5 mistakes to avoid for a healthy vegan diet
Vegan and plant-based diets are becoming more and more popular, and I see many vegan patients in clinic.
Many people embrace this diet for ethical reasons, but also because they believe it is a healthier way of eating. So why do many people start experiencing symptoms such as tiredness, gut and hormonal issues after being vegan for a while? While it's true that a balanced vegan diet can have many health benefits, an unbalanced one can have the opposite effect and leave the body unnourished and deprived of many nutrients.
Below are some mistakes to avoid to ensure your vegan diet is balanced and will help you thrive, but please refer to a professional for a personalised diet which will truly help you reach your health and wellbeing goals.
1. Don’t be a “carbitarian”
I see many patients ditching animal-derived produce and substituting most of them with larger portions of carbohydrates, which end up constituting most of their diet. We need all macronutrients to thrive, not only carbs but also protein and fats.

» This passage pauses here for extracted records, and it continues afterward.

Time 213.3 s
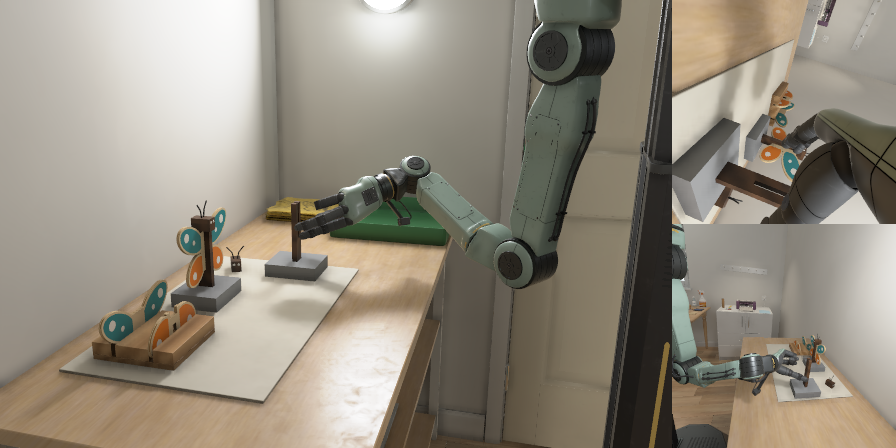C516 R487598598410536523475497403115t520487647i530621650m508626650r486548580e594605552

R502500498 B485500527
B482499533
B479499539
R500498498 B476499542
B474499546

Having mainly carbs as a source of energy can also lead to the dreaded “sugar roller-coaster”, where energy levels plummet some hours after having a meal leading you to feel hungry and craving more carbs/sugars.
2. Not getting enough proteins
Proteins are essential for muscle and body tissue repair, liver detoxification, hormone and immune system formation and many other functions. Cutting animal-derived proteins shouldn’t mean cutting all kinds of proteins but instead switching to plant-based ones.
Our body needs a minimum of 0.75g of protein per kg weight, more if training or having a very active lifestyle. Legumes are a great source of protein – could be a lentil soup, bean-based burger, falafel or hummus. Not overly processed soy products such as tofu and tempeh are also a great choice. Nuts and seeds are also a source of protein, as well as grains such as spelt, amaranth and quinoa.
Plant based protein sources are not complete, meaning they usually don’t have all the 9 essential amino acids; for this reason, it is important that a vegan diet includes different sources of plant based proteins during the day.
3. Indulging in ultra-processed soy-based meat alternatives and vegan junk foods
If it's vegan it means it's healthy, right? No, it is not. Soy-based “meat” products are often incredibly processed and very high in sodium, unhealthy fats and preservatives, with little nutritional value left in them. Some vegan burgers (not only soy-based ones) have even more saturated fats than an average beef burger.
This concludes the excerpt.